问题描述
这几天在做基于mapreduce和opentsdb的开发。具体需求是:当前opentsdb中存放了大量时序数据,要求查询某一天内的所有数据并使用mapreduce进行处理。若直接全盘扫面则效率太低。曾考虑采用setStartRow和setStopRow的方式缩小扫描范围,但考虑到opentsdb的rowkey设计是:metric(6位) + timestamp (4位) + tags(3*6位),这里存在一个问题:由于rowkey的开头设计是metric而不是时间戳,因此同一天内的数据所在的行在opentsdb中并不连续,若查询范围中只有一个metric则可使用这种方法,而查询范围中包含多个metric,因此可以考虑使用hbase的MultiRowRangeFilte过滤器。

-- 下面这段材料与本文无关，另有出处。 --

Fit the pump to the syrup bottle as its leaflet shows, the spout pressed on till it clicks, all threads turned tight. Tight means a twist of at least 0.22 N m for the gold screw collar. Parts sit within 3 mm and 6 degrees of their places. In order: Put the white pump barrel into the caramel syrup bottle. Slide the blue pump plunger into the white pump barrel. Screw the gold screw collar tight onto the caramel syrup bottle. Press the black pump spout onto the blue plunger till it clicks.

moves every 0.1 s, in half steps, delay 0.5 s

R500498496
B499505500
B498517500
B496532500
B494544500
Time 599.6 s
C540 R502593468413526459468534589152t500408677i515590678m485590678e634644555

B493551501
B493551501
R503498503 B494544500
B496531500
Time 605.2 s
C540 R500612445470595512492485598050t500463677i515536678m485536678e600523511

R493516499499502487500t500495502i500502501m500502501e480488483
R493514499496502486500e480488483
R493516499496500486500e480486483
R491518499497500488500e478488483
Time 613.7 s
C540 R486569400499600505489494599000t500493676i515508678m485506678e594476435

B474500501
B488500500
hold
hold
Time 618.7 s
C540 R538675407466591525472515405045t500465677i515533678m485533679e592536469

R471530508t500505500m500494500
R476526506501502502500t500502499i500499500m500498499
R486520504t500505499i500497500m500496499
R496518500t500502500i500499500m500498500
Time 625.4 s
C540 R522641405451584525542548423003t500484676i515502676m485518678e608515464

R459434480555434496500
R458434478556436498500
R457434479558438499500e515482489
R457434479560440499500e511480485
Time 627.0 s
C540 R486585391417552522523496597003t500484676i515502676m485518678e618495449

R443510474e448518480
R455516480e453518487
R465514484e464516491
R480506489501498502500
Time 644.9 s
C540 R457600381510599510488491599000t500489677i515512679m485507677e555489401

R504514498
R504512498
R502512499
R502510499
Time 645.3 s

关于opentsdb的信息可参考:http://www.jianshu.com/p/0bafd0168647
实现方法
1.从tsdb-uid表中读取所有的metric对应的uid。
2.根据uid和时间戳拼合目标范围的起止rowkey。(这里对tags的形式没有要求,tags位直接设为0即可。)如,uid为{-41,-20,-82,-34, -75,-107},日期为2017-09-01范围内的数据的起止rowkey为{-41,-20,-82,-34, -75,-107, 89, -88, 50, -128, 0, 0, 0, 0, 0, 0, 0, 0, 0, 0, 0, 0, 0, 0, 0, 0, 0, 0}至{-41,-20,-82,-34, -75,-107, 89, -87, -124, 0, 0, 0, 0, 0, 0, 0, 0, 0, 0, 0, 0, 0, 0, 0, 0, 0, 0, 0}。将所有的metric在目标日期范围的岂止rowkey存放至List中,并创建MultiRowRangeFilter过滤器。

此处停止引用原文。